Considerate nell’insieme, le carte dei tarocchi sono una vera e propria enciclopedia per immagini, colma di simboli che nella loro immediatezza stimolano il pensiero umano tanto che venivano utilizzati durante momenti di gioco dai nobili di corte che si dilettavano ma allo stesso tempo disputavano su temi di carattere filosofico e spirituale come possiamo notare per esempio nell’affresco di casa Borromeo “Il gioco dei Tarocchi” /tavola 8/. L’esecuzione degli (Fig.4) affreschi realizzati tra il 1445 e il 1450, della così detta sala dei giochi è attribuita all’artista meglio conosciuto come il Maestro dei Giochi Borromeo. In questa sala infatti vengono mostrati allo stesso tempo i giochi e le facezie dei membri della famiglia Borromeo e il loro status sociale attraverso i loro vestiti e le ricche acconciature23. Questo luogo viene dilatato dalle raffigurazioni parietali che mostrano giovani gentiluomini e deliziose fanciulle che si rilassano durante il gioco dei tarocchi o che passano il tempo divertendosi nel gioco della palmata. Nell’affresco raffigurante il gioco dei tarocchi, cinque giovani giocano a carte in tutta la loro eleganza, tra abiti, copricapi raffinati e acconciature alla moda.
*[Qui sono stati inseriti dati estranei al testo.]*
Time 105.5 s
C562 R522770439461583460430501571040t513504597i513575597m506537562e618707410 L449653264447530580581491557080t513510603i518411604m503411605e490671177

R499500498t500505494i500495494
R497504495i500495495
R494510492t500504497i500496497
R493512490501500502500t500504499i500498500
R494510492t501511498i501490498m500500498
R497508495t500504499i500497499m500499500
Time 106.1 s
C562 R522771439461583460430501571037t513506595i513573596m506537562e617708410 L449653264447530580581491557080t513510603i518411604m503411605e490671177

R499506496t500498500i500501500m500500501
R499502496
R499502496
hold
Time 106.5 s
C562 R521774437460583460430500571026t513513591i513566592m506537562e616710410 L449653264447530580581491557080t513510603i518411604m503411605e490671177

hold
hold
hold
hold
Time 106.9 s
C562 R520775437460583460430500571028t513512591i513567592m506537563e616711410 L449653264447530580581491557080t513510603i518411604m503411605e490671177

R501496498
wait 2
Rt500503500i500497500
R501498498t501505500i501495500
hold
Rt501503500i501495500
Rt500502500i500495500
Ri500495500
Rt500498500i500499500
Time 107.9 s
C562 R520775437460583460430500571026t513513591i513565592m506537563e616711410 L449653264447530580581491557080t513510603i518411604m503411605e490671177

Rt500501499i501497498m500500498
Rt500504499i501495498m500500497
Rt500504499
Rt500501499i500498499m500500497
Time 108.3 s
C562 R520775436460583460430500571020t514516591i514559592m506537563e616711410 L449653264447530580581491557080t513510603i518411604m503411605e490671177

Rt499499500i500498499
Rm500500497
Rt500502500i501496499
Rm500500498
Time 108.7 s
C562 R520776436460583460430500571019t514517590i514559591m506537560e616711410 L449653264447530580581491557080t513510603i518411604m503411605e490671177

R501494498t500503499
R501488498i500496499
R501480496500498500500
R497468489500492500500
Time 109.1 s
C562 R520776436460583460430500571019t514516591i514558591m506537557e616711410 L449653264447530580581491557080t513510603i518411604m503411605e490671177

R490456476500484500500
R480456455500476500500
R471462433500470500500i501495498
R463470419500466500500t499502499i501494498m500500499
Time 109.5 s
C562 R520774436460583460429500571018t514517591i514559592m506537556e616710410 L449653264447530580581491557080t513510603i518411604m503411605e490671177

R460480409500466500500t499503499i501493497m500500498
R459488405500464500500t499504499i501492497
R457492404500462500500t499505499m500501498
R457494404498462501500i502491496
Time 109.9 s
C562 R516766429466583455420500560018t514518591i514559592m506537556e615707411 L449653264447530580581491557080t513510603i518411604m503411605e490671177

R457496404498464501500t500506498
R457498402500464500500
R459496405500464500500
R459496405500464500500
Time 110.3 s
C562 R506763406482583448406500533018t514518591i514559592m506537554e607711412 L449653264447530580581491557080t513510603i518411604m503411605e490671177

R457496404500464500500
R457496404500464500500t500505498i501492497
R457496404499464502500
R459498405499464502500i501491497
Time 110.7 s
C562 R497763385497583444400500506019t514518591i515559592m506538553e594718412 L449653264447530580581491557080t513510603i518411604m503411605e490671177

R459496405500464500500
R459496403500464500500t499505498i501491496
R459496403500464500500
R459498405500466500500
Tutto si svolge all’ombra di tre alberi di melograno in un giardino all’aperto, l’aria della scena è tutt’altro fuorché giocosa tanto che i personaggi sembrano sorpresi durante una disputa filosofica. Stilisticamente, il Maestro dei Giochi Borromeo si inserisce nelle peculiarità tipiche dell’arte lombarda tardogotica, nella delicatezza micheliniana e nello sfarzo degli Zavattari, e assimila infine anche la preziosità del Pisanello e la lezione di Masolino da Panicale negli affreschi di Castiglione Olona. Assistiamo ad una vera e propria parata di abiti, acconciature e volti che s’inseriscono in scene confidenziali, allo stesso tempo raffinate ed eleganti, in cui emerge l’aristocratico temperamento della famiglia che riusciva a trovare il giusto equilibrio tra le varie imprese commerciali e i giusti momenti di otium. Queste caratteristiche definiscono sia la vita di questa nuova classe sociale emergente, ma soprattutto quella di corte che faceva del gioco, e in particolare del gioco di carte o dei tarocchi, un momento che andava oltre il semplice passatempo.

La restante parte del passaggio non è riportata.